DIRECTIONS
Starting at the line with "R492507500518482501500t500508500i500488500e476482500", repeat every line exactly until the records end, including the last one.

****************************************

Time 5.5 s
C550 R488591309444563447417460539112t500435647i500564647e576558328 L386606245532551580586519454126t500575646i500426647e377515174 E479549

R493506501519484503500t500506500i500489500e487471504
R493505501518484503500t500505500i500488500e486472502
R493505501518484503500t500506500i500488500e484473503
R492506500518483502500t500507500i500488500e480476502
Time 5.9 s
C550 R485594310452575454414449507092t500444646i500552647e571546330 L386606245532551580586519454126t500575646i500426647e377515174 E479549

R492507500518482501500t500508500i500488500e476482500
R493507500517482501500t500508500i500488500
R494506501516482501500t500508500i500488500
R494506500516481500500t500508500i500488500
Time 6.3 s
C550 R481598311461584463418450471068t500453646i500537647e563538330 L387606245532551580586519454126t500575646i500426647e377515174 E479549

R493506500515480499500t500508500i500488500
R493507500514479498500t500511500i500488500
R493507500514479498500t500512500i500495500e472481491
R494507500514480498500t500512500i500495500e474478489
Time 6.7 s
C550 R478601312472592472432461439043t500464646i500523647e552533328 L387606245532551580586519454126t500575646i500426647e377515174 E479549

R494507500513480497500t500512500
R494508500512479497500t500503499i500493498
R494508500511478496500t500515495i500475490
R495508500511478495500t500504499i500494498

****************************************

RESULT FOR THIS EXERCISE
R492507500518482501500t500508500i500488500e476482500
R493507500517482501500t500508500i500488500
R494506501516482501500t500508500i500488500
R494506500516481500500t500508500i500488500
Time 6.3 s
C550 R481598311461584463418450471068t500453646i500537647e563538330 L387606245532551580586519454126t500575646i500426647e377515174 E479549

R493506500515480499500t500508500i500488500
R493507500514479498500t500511500i500488500
R493507500514479498500t500512500i500495500e472481491
R494507500514480498500t500512500i500495500e474478489
Time 6.7 s
C550 R478601312472592472432461439043t500464646i500523647e552533328 L387606245532551580586519454126t500575646i500426647e377515174 E479549

R494507500513480497500t500512500
R494508500512479497500t500503499i500493498
R494508500511478496500t500515495i500475490
R495508500511478495500t500504499i500494498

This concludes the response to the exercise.